The River Widow(43)
“Nowhere,” she answered and then changed her tone. Jack had been nothing but kind to her, and yet she still disliked revisiting her past. “Back East, originally.”
“What did you do before you married Lester Branch?”
“I was a reader. Of the tarot cards.”
His eyebrows lifted. “Interesting.” He paused. “Do you still do it?”
“No. After I got married, Lester disapproved and took away my cards.”
He paused, digesting that information. “Interesting,” he said again.
The woods seemed to release something in Jack; he wanted to tell her about himself. He said he was born in Galveston, Texas, just before the infamous 1900 storm virtually washed that city away. His father, an oysterman, had been aboard a boat and had never been found.
“I’m so sorry,” Adah said.
He shrugged as if it were something long gone and no longer felt, but she could see the leftovers of that old pain in his eyes. “Not your fault.”
“Do you remember the storm?”
“Barely even remember the sea. My mother left those parts right after it for Lubbock, where she remarried a man who worked at a bank.”
“Was he a good stepfather?”
He laughed dryly. “Hardly know. By that time, I was already running crazy wild, getting into trouble, then getting into rodeo. That’s where I fell in love with horses. I didn’t go back home until tuberculosis took my mother.”
“I’m sorry.”
“I wanted to fight in the Great War, but they wouldn’t take me on account I’m color blind.”
“Really?”
“I can see some colors, but not all of them.” He glanced at her. “But I see that your eyes have some green in them.”
She looked away, tucking an errant strand of hair behind her ear, more questions falling into her mind, and a sense of something unspoken, something unknown, tilting her off guard. “That problem, the color blindness, it might have saved your life.”
He said, “Maybe.”
She glanced at him. “How did you end up on the river?”
He gave off a shrug and a half smile. “When I was making my way around the country, I made a buddy who got me on a boat, then I worked my way up.”
She could almost see him now, the younger Jack Darby—cocky, confident, tackling the world on his own two feet, much as she had been at one time. The things that mattered to independent, self-reliant people like Jack and her had to be as real as the light that shone on them now and the earth beneath their feet.
“The river saved me in more ways than one.”
Adah was puzzled. “How so?”
“I’d finally found something I wanted, and so I gained focus. Learned. Became good at something besides being a reckless young man and . . .”
“Catting around?” Adah asked and watched his face fall a bit. “Don’t worry. You don’t have to mince words around me.”
“I fell in love with the woman a river is, complete with curves and changes of mood, and always in motion.”
“How else did it save you?”
“It’s confining, made sure I stayed within proper bounds.

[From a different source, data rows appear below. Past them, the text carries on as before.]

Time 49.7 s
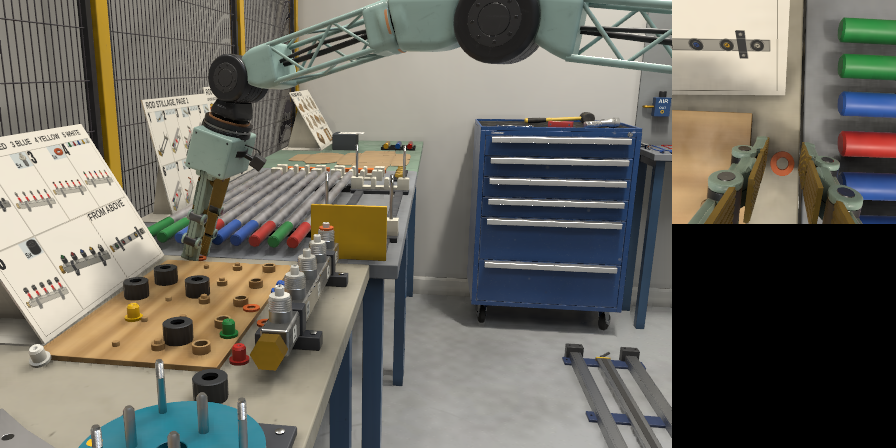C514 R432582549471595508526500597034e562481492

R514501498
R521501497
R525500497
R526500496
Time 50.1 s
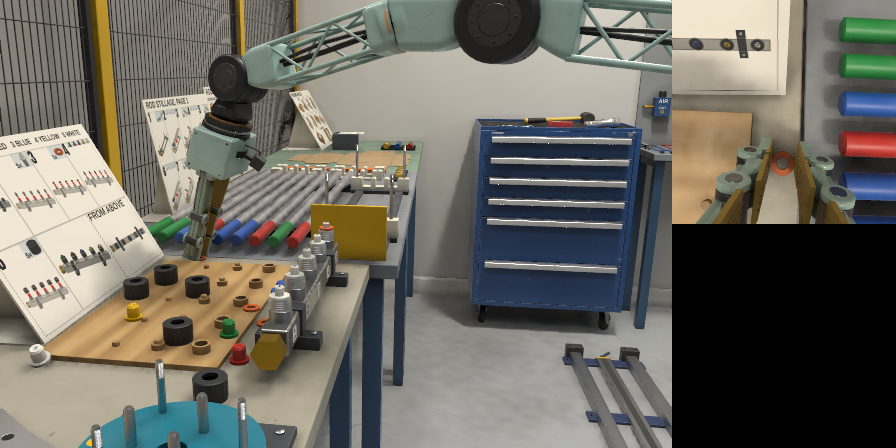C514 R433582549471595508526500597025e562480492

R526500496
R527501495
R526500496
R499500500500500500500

Sure, I moved up-and downriver, but I couldn’t ever stray very far from the water’s edge. I couldn’t leave my woman.” He winked.
Adah blinked up at the sky. Jack was far more complex than she’d first thought him to be. More confounding. She found herself wanting to know more. “So why now, a farm?”
“Why not?”
Adah shrugged.
“I started out near the sea, then spent most of my life on the river. Figured I’d find my own little piece of land and put down roots for the first time in my life. You probably noticed I don’t grow tobacco—too much work. Just some corn, and I’ve bred some horses, including that chestnut with socks they claim killed Betsy.”
“So . . . you’ve found a real home.”
“Something I’m guessing you’ve never done.”
She made the corners of her mouth lift upward as she lowered her gaze from the sky to the woods. A clearly half-hearted smile. “I guess you’re right about that. For a moment, I thought we were alike, but even though I want it, I don’t imagine I’ll ever find a home.”
Jack pulled in a deep breath, as if inhaling the moment with her. “It’s a good feeling, having a place of your own. I was once like you—full of doubts. But this place has been good for me. It takes all my thinking and keeps me from drifting.”
She turned to face him. “Why do you need that? What are you afraid of?”
“Now?” He glanced away quickly and didn’t answer. Adah realized Jack wasn’t scared of much, but perhaps the possibility of being alone for the rest of his life kept him up at night. What was his secret? She had the urge to ask him if the land was his woman now, but she hesitated. She didn’t know him well enough yet.
Instead she said, “So you’re here now, but you’ve led an interesting life. You haven’t stayed in one place. And I bet you have stories. Many good stories. Maybe some secrets, too.”
“I bet you do, too.”
She trembled against the image of Lester sprawled on the ground after she’d killed him. For a moment, she struggled for air. “Not so much.”